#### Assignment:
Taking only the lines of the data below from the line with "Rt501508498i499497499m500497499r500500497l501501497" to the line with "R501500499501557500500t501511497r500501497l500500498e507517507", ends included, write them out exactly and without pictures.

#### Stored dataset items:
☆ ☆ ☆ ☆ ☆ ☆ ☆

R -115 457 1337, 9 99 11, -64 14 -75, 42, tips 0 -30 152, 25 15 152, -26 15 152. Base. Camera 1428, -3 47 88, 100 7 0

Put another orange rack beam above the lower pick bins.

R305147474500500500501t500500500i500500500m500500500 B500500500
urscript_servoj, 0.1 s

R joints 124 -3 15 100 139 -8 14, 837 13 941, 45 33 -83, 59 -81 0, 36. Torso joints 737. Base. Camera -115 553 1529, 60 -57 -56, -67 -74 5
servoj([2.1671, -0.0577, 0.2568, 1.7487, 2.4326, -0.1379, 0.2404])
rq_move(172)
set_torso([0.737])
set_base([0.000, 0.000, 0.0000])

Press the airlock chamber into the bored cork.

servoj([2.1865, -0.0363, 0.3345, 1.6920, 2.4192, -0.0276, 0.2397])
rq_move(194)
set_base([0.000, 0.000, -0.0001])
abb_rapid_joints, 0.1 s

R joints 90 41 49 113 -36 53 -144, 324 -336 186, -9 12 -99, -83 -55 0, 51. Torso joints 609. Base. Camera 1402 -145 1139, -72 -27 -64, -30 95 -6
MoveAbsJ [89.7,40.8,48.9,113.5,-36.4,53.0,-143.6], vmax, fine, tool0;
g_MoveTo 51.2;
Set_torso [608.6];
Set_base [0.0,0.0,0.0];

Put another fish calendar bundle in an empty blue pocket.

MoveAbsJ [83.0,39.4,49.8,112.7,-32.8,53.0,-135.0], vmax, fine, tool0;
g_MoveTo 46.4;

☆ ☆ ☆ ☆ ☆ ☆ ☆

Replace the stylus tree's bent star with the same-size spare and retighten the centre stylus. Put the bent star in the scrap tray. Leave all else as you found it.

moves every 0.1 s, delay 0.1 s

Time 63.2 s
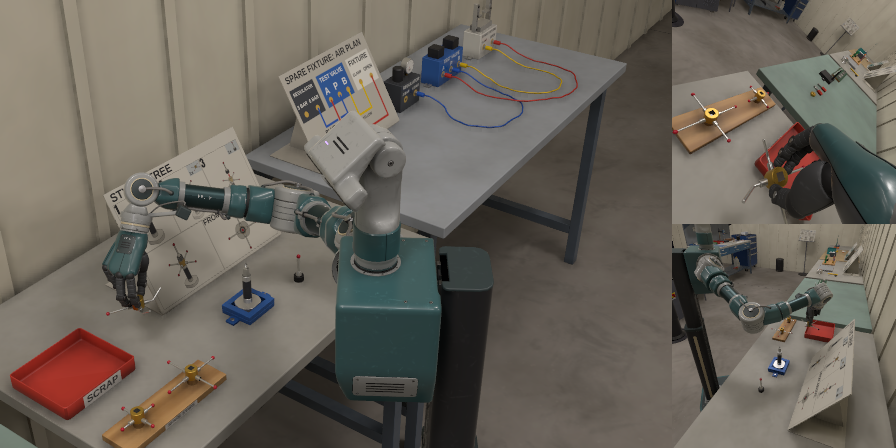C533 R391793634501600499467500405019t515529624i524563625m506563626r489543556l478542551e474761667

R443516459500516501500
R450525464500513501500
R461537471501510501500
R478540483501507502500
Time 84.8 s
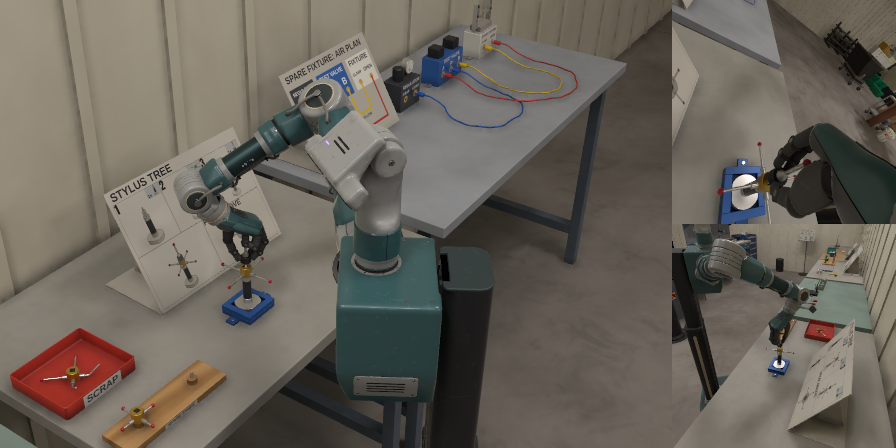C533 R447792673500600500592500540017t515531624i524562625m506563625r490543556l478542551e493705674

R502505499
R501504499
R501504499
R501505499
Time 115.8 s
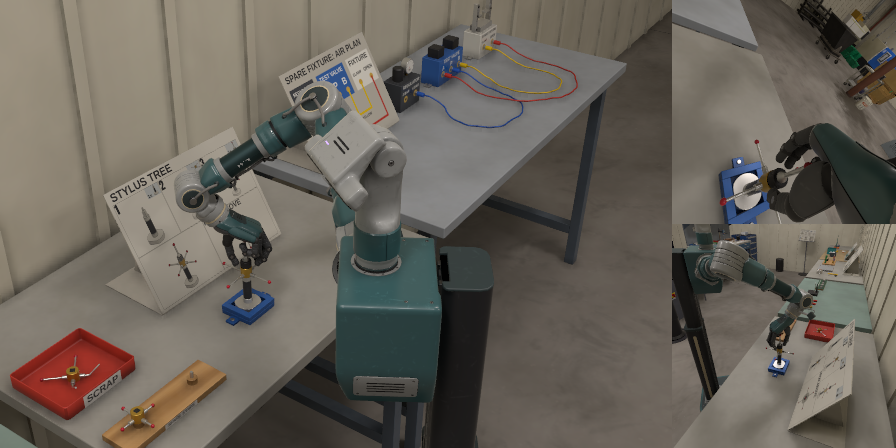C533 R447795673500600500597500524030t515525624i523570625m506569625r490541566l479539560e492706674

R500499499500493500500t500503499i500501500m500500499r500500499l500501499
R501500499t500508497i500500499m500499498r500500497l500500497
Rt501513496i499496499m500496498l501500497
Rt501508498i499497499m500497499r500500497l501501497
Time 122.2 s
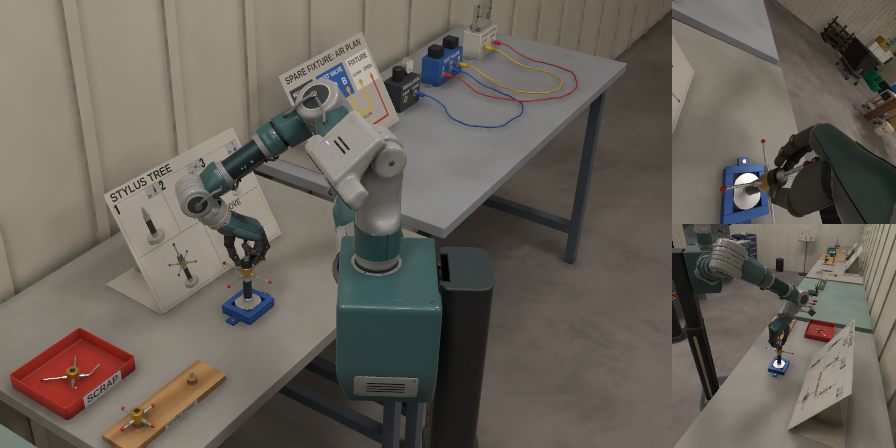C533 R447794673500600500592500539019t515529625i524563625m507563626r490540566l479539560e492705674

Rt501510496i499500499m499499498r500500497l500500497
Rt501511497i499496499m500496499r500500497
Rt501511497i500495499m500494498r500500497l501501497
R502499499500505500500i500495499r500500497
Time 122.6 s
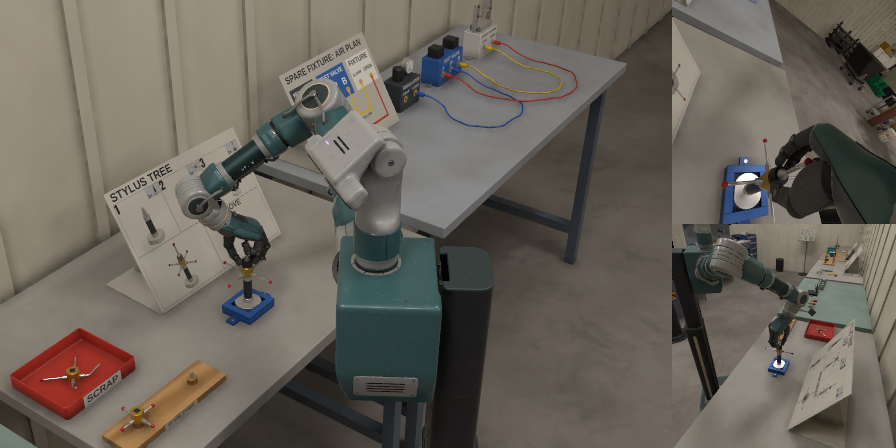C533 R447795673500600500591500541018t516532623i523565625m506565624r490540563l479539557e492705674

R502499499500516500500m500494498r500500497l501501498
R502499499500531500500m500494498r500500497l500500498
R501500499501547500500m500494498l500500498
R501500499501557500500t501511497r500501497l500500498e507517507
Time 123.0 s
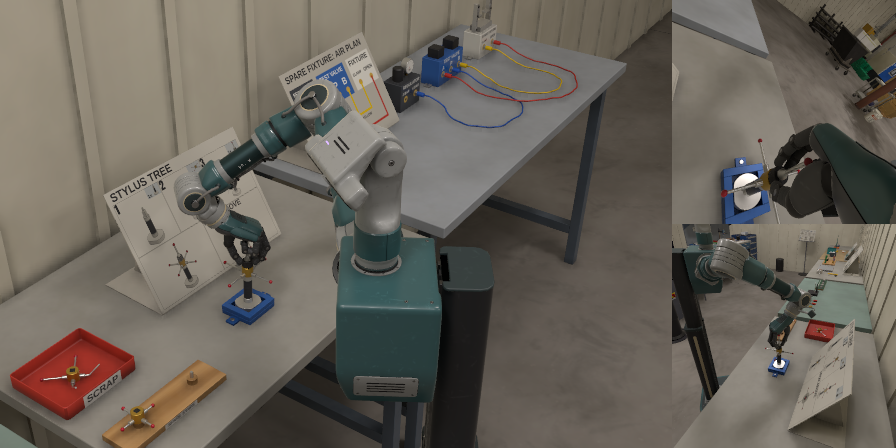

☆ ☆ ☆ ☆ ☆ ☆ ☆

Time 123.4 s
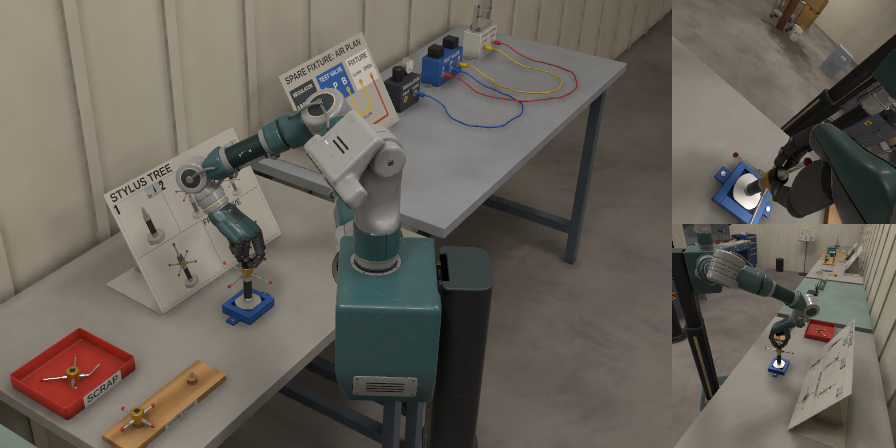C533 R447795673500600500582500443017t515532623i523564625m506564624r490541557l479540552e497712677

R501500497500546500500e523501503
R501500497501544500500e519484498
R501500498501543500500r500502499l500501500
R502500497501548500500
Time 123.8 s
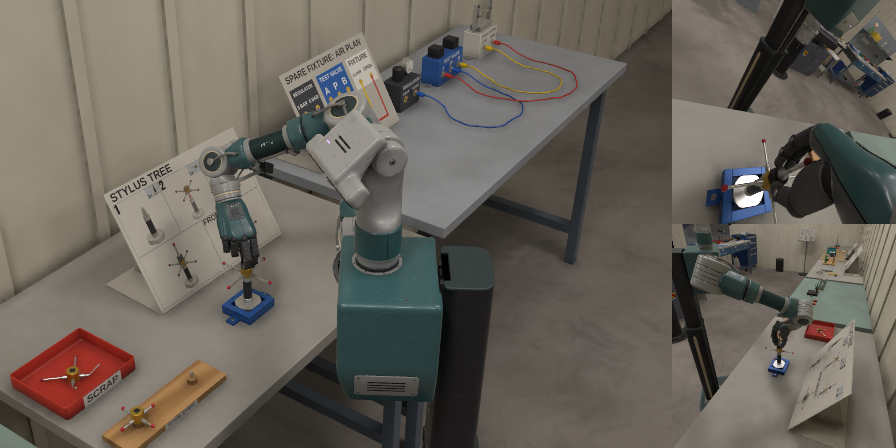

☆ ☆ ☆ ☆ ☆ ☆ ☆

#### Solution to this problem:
Rt501508498i499497499m500497499r500500497l501501497
Time 122.2 s
C533 R447794673500600500592500539019t515529625i524563625m507563626r490540566l479539560e492705674

Rt501510496i499500499m499499498r500500497l500500497
Rt501511497i499496499m500496499r500500497
Rt501511497i500495499m500494498r500500497l501501497
R502499499500505500500i500495499r500500497
Time 122.6 s
C533 R447795673500600500591500541018t516532623i523565625m506565624r490540563l479539557e492705674

R502499499500516500500m500494498r500500497l501501498
R502499499500531500500m500494498r500500497l500500498
R501500499501547500500m500494498l500500498
R501500499501557500500t501511497r500501497l500500498e507517507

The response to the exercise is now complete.